= Moni Simeonov =

Moni Simeonov is a Bulgarian violinist.

==Education==
Moni Simeonov was born in Plovdiv, Bulgaria in a family of musicians. His father was a cellist while his mother was a pianist. Simeonov's grandmother was a pianist, and his grandfather was a choir conductor. He started playing violin at the age of five and by the age of 15 immigrated to the United States with a full scholarship to the Idyllwild Arts Academy in California. When he graduated from Idyllwild, he became an attendee of the Eastman School of Music where he got his bachelor's degree in violin after studying it with Zvi Zeitlin on full scholarship.
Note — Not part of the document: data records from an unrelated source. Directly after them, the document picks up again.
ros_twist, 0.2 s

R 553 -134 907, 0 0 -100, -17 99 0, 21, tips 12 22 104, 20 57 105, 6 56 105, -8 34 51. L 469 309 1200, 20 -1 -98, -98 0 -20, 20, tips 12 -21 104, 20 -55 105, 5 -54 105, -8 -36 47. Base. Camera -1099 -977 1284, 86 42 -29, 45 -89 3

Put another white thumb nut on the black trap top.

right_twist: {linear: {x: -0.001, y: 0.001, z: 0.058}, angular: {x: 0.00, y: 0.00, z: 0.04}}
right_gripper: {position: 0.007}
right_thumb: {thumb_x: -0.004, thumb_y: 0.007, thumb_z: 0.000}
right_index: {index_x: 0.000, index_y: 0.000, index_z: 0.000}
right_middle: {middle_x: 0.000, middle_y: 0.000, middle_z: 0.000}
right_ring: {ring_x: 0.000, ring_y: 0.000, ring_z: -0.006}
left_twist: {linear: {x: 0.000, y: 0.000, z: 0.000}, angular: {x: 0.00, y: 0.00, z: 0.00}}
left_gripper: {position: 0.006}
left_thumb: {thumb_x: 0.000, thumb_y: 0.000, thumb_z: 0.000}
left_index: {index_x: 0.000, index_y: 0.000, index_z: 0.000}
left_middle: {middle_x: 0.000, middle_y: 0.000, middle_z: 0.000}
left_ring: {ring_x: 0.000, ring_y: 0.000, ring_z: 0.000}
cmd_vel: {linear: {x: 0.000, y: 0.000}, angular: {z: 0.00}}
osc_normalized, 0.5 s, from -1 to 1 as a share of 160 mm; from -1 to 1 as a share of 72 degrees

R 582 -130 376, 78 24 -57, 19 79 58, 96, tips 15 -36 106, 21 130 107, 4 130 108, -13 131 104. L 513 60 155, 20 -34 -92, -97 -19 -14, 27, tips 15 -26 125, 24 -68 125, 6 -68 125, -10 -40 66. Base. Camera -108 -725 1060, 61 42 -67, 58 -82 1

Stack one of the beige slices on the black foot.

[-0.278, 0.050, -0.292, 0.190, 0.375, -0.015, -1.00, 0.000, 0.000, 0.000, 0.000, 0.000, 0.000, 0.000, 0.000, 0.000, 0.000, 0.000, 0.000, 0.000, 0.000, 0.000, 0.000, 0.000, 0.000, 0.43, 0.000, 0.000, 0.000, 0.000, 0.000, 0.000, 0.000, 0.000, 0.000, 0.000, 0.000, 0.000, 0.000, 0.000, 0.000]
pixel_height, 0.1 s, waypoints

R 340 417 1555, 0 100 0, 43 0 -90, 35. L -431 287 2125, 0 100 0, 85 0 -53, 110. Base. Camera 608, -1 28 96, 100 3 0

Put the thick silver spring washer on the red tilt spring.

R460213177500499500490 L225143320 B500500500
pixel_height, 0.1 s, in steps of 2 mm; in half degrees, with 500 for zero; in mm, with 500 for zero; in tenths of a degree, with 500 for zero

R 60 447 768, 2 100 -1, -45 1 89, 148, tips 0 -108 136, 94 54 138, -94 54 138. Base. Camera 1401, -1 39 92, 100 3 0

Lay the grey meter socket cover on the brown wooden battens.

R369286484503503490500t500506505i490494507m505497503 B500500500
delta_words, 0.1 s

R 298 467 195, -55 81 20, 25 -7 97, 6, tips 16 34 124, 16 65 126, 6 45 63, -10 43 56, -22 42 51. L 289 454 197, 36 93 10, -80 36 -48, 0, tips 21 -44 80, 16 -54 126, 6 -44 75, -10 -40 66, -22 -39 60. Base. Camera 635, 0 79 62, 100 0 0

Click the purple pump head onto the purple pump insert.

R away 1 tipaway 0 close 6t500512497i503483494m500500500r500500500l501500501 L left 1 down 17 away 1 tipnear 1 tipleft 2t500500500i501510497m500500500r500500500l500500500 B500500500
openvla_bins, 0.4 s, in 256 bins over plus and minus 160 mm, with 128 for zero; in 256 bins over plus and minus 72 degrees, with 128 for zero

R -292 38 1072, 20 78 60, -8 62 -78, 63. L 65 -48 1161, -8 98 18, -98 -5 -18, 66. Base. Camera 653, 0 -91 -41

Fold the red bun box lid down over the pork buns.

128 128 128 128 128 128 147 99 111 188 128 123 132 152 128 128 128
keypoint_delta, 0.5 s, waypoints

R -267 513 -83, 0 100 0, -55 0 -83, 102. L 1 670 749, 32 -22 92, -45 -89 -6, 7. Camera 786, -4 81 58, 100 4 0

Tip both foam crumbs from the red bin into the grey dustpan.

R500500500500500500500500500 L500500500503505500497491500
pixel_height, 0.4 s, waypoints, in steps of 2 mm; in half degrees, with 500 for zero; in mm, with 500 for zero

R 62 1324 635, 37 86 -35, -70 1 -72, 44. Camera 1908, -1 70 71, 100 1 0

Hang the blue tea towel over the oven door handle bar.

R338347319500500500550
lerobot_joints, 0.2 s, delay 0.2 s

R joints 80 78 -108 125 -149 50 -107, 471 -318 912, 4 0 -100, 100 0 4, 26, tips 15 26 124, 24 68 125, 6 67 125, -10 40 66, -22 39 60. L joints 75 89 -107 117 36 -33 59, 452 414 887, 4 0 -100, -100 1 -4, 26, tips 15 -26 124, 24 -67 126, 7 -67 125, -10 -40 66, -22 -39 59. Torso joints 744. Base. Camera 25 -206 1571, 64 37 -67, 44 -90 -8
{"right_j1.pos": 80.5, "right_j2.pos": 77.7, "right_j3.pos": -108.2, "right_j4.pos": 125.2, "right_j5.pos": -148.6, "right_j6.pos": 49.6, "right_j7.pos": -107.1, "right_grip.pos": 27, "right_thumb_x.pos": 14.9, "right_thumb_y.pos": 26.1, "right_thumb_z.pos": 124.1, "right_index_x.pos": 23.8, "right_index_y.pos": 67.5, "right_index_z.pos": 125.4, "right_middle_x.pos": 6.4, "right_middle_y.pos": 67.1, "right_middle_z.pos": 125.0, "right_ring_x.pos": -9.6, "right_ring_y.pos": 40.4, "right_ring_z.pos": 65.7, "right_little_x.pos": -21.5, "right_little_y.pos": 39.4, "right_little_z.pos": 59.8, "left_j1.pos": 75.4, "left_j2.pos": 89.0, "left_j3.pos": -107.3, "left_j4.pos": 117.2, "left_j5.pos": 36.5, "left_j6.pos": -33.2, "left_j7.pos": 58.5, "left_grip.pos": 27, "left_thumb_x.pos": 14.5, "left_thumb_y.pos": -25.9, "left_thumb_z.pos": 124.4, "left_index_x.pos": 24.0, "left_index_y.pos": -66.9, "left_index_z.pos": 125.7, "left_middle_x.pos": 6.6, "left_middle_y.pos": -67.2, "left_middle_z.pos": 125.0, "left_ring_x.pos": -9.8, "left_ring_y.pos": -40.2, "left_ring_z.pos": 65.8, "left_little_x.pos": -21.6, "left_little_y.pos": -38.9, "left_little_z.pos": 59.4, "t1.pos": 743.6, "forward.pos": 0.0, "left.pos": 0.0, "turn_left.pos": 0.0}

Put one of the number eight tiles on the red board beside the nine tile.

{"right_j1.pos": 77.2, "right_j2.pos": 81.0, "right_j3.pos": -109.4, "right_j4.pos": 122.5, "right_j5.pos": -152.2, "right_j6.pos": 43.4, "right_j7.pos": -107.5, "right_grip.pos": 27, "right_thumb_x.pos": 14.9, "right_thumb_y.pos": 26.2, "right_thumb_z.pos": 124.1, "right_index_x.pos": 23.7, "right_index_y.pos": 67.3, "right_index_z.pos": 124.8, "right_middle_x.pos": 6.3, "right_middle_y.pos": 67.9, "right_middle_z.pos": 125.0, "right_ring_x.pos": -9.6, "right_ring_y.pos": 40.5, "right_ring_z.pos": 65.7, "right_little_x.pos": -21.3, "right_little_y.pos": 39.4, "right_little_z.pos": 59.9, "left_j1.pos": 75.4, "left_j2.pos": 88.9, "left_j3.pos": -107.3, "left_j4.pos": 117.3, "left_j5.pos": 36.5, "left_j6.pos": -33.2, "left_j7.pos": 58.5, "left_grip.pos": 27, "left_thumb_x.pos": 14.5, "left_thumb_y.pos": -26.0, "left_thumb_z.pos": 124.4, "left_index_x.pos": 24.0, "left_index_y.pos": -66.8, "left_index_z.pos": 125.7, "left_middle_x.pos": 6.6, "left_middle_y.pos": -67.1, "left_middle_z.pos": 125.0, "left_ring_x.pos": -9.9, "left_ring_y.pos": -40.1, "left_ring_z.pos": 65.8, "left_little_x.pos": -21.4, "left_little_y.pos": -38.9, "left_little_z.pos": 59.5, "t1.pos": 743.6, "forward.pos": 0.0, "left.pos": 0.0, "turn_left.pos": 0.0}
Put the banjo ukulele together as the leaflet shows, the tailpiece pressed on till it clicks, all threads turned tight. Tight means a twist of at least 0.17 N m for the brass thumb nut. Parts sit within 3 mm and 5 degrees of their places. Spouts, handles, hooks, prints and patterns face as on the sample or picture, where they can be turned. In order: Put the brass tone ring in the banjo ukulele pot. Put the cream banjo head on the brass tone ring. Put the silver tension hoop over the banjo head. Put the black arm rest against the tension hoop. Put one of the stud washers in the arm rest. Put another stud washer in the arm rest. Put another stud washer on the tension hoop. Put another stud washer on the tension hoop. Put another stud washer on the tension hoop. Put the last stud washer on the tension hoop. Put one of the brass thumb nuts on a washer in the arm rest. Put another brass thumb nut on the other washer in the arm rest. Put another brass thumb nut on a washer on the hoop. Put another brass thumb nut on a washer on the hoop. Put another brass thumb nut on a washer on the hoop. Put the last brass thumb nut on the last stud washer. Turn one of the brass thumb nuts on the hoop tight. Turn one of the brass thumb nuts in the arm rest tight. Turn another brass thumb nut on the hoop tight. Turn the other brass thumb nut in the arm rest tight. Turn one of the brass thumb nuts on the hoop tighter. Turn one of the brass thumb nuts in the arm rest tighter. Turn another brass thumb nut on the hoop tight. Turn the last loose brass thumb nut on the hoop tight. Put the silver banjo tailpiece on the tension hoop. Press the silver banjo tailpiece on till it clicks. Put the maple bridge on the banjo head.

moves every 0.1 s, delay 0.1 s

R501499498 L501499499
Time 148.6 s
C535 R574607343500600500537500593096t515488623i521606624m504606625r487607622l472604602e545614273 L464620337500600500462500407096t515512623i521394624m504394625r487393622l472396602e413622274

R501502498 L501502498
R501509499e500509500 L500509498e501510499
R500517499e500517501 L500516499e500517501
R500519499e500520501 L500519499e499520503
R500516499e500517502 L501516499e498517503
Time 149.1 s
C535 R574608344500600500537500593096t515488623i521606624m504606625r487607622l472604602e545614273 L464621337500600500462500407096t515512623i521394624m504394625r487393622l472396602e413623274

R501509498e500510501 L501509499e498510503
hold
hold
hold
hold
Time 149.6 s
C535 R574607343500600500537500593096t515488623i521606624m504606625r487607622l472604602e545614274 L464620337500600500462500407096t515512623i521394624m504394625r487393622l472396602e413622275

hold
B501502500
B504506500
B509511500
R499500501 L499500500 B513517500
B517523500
During his time in Eastman, he performed on Antonio Stradivari of 1714. Since moving to California, he has performed with the Los Angeles Philharmonic, Los Angeles Chamber Orchestra, Opera and Master Chorale, Ensemble San Francisco and as concertmaster with the Sacramento Philharmonic Orchestra.

Simeonov obtained his Artist Diploma from the Yale School of Music, and following it completed his master's degree in Music with Ani Kavafian at the same place. While at Yale, he served as concertmaster for the Yale Philharmonia Orchestra and New Music Ensemble. He continued his education at the USC Thornton School of Music where he earned his graduate certificate degree and Doctorate studying under Midori. Aside from majors, Simeonov holds minors in Schenkerian analysis, viola performance, Japanese language, and explored the interpretation of the Balkan folk music.

==Career==
In addition to his formal studies, Simeonov has attended the Music Academy of the West, Pacific Music Festival, Tanglewood and Oregon Bach Festivals.

In 2014 he became a Director of String Studies and Violin Professor with the Bob Cole Conservatory of Music at the California State University, Long Beach and he is the Edelman Chair of Chamber Music with the Colburn School of Music in Los Angeles. His students have won gold medals at the Coltman and St. Paul Chamber Music Competitions as well as multiple prizes at the Fischoff Chamber Music Competition and have performed at Chamber Music Society of Lincoln Center. As of 2019 he served as a faculty of the Singapore Violin Festival, Atlantic Music Festival, the Hawaii Chamber Music Festival, the Texas Music Festival, the Interlochen Arts Academy. His performances can be heard on various TV and radio programs such as Bulgarian National Radio, KUSC, NHK, NPR, and PBS. Moni Simeonov is the creator of the online tool for teaching violin technique and orchestra audition excerpts www.zenviolin.com.